1. \frac{x + 5}{x^3 - 3x + 8}

2. \frac{x^4 + 7x^3 - 2}{x + 1}

3. \frac{8x + 9}{x - 8}

The above three functions are rational because they are obtained after dividing polynomials.

Let us now proceed to solve some more examples related to graphing the rational functions.

Example 1

Graph the following function:

f (x) = \frac{x^2}{3x - 6}

Solution

We will graph the above rational function by following the steps below:

Step 1 - Find the asymptotes of the function

To compute the vertical asymptote of the function set the denominator of the function equal to zero and solve the equation for x. Remember that the vertical asymptote of the function will be the line that should not be crossed by the graph. The reason behind this is that when the denominator of the function is zero, the function becomes undefined.

3x - 6 = 0

x = 2

Hence, the vertical asymptote of the function in this example is 2.

For the horizontal asymptotes of the function, we need to look at the numerator and assess its degree. If the degree of the numerator is greater than the degree of the denominator, then we can assume that the function has no horizontal asymptote. The degree of the numerator of the function in this example is greater than the degree of the denominator, hence, we can say that there is no asymptote of this function.

 

Step 2 - Compute the vertical intercept

By substituting x = 0, calculate the vertical intercept of the function.

f (x) = \frac{x^2}{3x - 6}

y = 0

This shows that the vertical intercept of this rational function is (0, 0).

 

Step 3 - Calculate the horizontal intercept

Set the function equal to zero to calculate the horizontal intercept.
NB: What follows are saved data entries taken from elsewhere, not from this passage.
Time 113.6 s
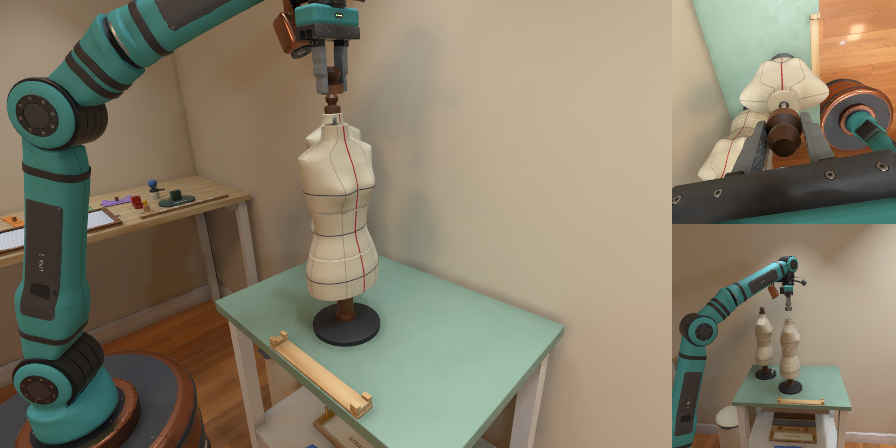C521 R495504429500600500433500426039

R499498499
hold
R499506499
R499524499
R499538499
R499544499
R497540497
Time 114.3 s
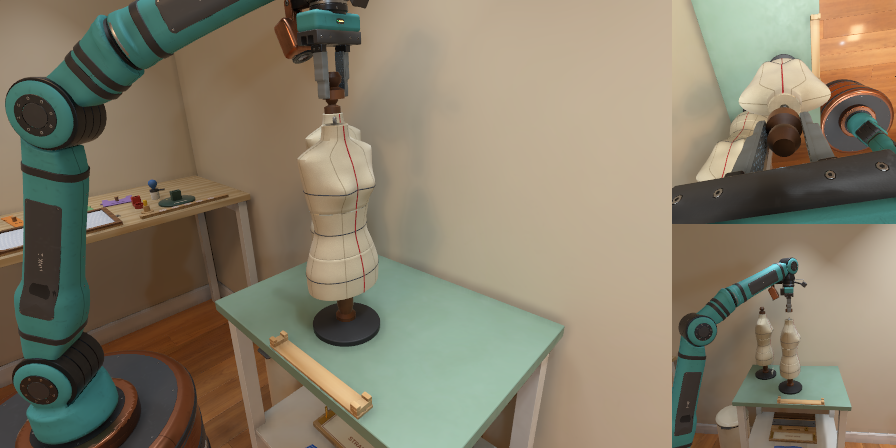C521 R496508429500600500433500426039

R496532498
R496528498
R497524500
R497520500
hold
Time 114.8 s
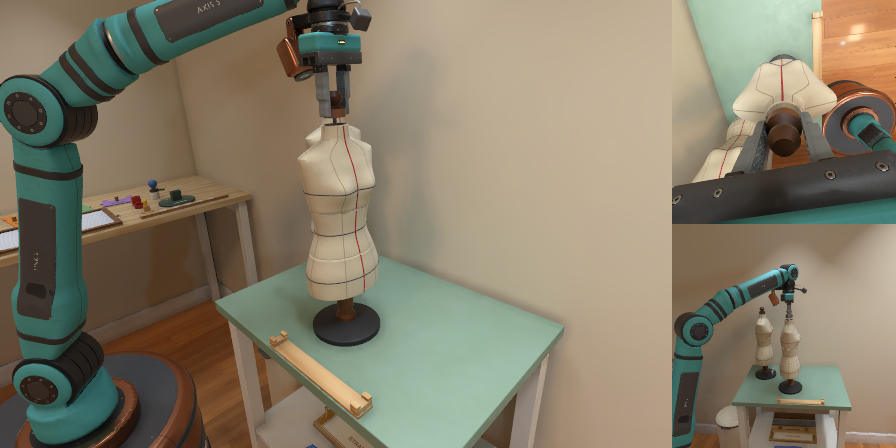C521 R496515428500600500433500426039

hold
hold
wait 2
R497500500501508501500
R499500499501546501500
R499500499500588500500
f (x) = \frac{x^2}{3x - 6}

\frac{x^2}{3x - 6} = 0

The horizontal intercept of the function is also (0,0).

 

Step 4 - Find y-values by substituting different x-values

In this step, we will plug in different x-values to get the y-values.

y = \frac{x^2}{3x - 6}

At x = 0, y = 0

At x = 1, y = -\frac{1}{3}

At x = 3, y = 3

At x = 4, y = \frac{8}{3}

At x = 5, y = \frac{25}{9}

At x = -1, y = -\frac{1}{9}

These are only few points, you can substitute more values to get points for the graph.

 

Step 5 - Plot the points in an xy-plane and join the points for a smooth curve

After many points from the step 3 will be plotted, we will get the graph below:

Graph of the example 1

 

Example 2

Graph the following function:

f (x) = \frac{x^2}{x^3 - 1}

Solution

We will graph the above rational function by following the steps below:

Step 1 - Find the asymptotes of the function

To compute the vertical asymptote of the function, we will set the denominator equal to 0. We will solve the equation for x to get the vertical asymptote.

x^3 - 1 = 0

x = 1

Hence, the vertical asymptote of the function in this example is 1.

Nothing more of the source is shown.